These results suggest that having affect detectors generated from both sets of ground-truth measures could be potentially revealing in terms of better understanding the complex relationships between epistemic emotions and learning. These results are also in line with longstanding research that suggests that other affective states may have more than one type. For example, Gee’s proposes the notion of pleasurable frustration as distinct from a more canonical experience of frustration [33], and more recently Cloude and colleagues have suggested that both confusion and frustration may manifest in multiple ways [16].

Limitations & Future Work

One potential limitation of this study is that our results do not reveal a single gold standard. Because both sets of detectors correlate with learning and interest measures, we cannot recommend one measurement strategy over another. However, as we have discussed, finding a single gold standard was not the goal of this project.

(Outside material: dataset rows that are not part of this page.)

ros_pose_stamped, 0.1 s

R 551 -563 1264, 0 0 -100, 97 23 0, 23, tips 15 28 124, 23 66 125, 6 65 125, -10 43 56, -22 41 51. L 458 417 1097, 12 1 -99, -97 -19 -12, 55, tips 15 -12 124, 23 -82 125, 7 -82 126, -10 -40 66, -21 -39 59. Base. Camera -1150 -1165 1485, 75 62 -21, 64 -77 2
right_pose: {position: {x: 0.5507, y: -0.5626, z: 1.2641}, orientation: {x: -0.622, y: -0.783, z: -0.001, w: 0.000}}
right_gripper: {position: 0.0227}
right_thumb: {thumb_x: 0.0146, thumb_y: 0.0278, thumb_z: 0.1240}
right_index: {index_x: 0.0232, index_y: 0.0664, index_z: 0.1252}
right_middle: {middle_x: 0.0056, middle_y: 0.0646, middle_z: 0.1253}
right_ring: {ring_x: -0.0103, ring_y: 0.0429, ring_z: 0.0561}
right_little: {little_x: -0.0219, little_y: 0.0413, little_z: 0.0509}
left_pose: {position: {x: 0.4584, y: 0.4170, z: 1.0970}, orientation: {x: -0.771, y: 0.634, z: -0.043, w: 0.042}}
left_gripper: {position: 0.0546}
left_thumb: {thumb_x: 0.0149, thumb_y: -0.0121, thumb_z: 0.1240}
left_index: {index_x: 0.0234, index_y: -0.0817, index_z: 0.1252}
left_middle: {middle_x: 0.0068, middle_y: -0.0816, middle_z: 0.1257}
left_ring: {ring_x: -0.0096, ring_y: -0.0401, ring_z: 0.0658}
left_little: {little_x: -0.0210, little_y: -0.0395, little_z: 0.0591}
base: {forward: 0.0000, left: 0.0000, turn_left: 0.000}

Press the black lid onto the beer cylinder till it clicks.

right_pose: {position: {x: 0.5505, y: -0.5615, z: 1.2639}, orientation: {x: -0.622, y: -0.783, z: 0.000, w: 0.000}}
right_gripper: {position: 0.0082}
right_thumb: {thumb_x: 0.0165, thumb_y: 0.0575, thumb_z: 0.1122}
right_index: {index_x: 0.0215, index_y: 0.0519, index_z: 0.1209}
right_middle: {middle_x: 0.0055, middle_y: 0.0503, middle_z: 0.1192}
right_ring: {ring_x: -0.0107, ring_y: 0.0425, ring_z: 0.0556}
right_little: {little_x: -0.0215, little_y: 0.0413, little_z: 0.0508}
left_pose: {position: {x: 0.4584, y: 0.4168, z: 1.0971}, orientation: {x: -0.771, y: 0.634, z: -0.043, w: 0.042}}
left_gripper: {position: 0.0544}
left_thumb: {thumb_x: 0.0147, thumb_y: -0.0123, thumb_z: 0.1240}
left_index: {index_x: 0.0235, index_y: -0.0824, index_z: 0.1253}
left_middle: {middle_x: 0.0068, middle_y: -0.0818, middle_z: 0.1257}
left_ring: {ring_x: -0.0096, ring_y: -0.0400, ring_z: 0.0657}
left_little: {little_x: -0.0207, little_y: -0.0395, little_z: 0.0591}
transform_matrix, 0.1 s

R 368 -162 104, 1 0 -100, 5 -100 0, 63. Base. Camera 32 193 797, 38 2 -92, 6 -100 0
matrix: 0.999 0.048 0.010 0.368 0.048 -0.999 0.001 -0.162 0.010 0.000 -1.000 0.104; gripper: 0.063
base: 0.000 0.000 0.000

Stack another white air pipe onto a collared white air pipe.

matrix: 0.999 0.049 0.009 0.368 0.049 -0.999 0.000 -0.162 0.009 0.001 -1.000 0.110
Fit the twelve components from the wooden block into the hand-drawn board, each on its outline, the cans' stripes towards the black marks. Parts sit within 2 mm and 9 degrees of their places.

Another potential limitation is that these results stem from only one learning environment. It is possible that different types of learning experiences (e.g., those from a more traditional intelligent tutoring system) might be different than those that we are finding in Crystal Island. We hope that these results might inspire future research that compares similar kinds of data.

Future work should look at additional methods for exploring detector differences, such as data-driven classroom interviews [5] Specifically, we would like to compare instances where SR-based and BROMP-based detectors contradict one another within Crystal Island (e.g., when SR-based detectors predict confusion but BROMP-based detectors predict concentration) to the times in which they agree (e.g., when both sets of detectors predict confusion). In-the-moment interviews could help us to better characterize these affective experiences so that we can better understand how to support students. This approach could also help us better understand students’ affective experiences during learning (even when only one suite of detectors is being applied) as in [2, 5].

Conclusions

Latent states such as affect can be challenging to accurately measure, either by self-report (subject to internal biases) or observation (subject to observer bias and presentation effects). In this work, we investigate how the ground truth collection impacts the performance of affect detectors, including how it changes the selected features in our models. We do so in service of better understanding differences in the different signals being collected.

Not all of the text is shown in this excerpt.